Song by the Cars

from the album Candy-O
- Released: June 13, 1979
- Recorded: 1979
- Studio: Cherokee (Hollywood, Los Angeles)
- Genre: New wave; hard rock;
- Length: 3:15
- Label: Elektra
- Songwriter: Ric Ocasek
- Producer: Roy Thomas Baker

Candy-O track listing
- 11 tracks Side one "Let's Go"; "Since I Held You"; "It's All I Can Do"; "Double Life"; "Shoo Be Doo"; "Candy-O"; Side two "Night Spots"; "You Can't Hold on Too Long"; "Lust for Kicks"; "Got a Lot on My Head"; "Dangerous Type";

= Night Spots =

"Night Spots" is a song by the Cars from their second studio album, Candy-O (1979).
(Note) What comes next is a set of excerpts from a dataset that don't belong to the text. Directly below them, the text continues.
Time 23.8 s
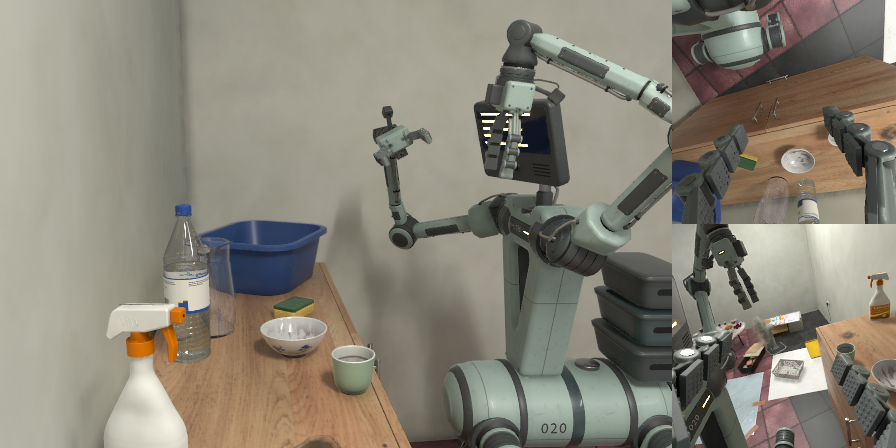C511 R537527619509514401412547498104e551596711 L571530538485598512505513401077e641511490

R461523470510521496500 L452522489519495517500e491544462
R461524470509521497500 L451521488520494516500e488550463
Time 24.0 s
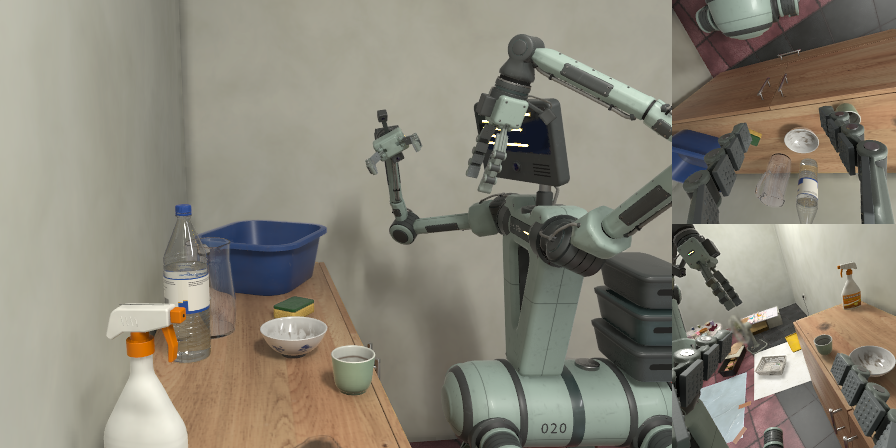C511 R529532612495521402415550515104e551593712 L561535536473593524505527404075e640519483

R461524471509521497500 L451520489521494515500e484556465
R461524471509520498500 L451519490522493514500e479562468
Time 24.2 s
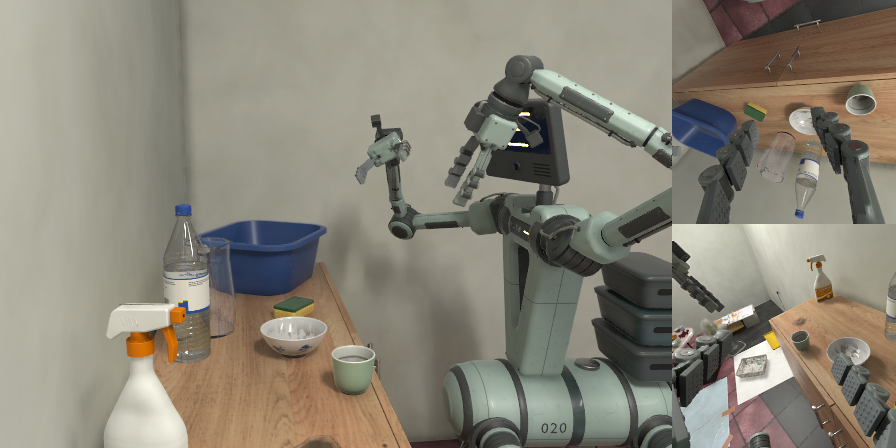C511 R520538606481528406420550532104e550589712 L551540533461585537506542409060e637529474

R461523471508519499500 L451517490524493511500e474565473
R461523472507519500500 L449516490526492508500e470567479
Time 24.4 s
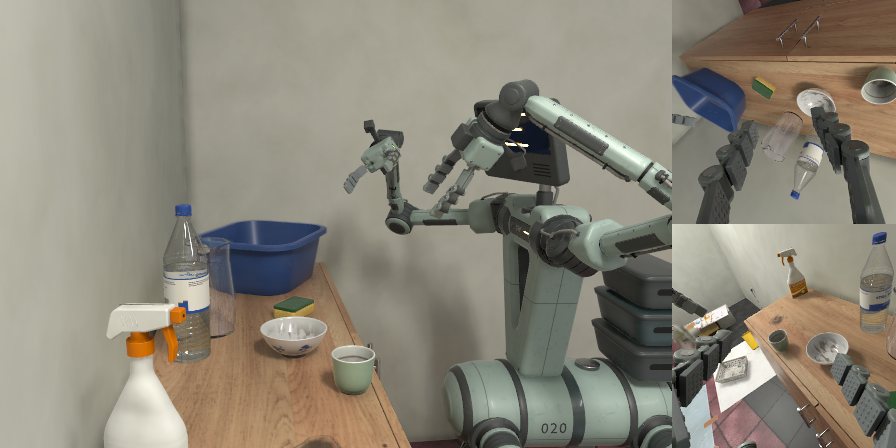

It was written by Ric Ocasek.

==Background==
"Night Spots" was a leftover from The Cars' first album, The Cars. The original version, recorded around the time of The Cars, according to the Just What I Needed: The Cars Anthology liner notes, "has a sinister, stripped-down feel that anticipates the more experimental direction of later Cars music." This version remained unreleased until it appeared on the Just What I Needed: The Cars Anthology compilation album.

==Reception==
"Night Spots" has generally received positive reception. AllMusic critic said that the band "rocks out on ... 'Night Spots'", and in the Billboard review of Candy-O, "Night Spots" was noted as one of the "best cuts". Rolling Stone critic Tom Carson said, "In 'Nightspots,' Greg Hawkes' synthesizer jabs and jumps like the flashing lights on a rainy, late-night highway, and the tune's hopped-up rhythms and stuttering singing have a tense, jittery momentum that's exactly right."

==Covers==
- The Cautions covered "Night Spots" for the tribute album Substitution Mass Confusion: A Tribute to The Cars.
- Johny Dey covered the song for the tribute album Just What We Needed: A Tribute To The Cars.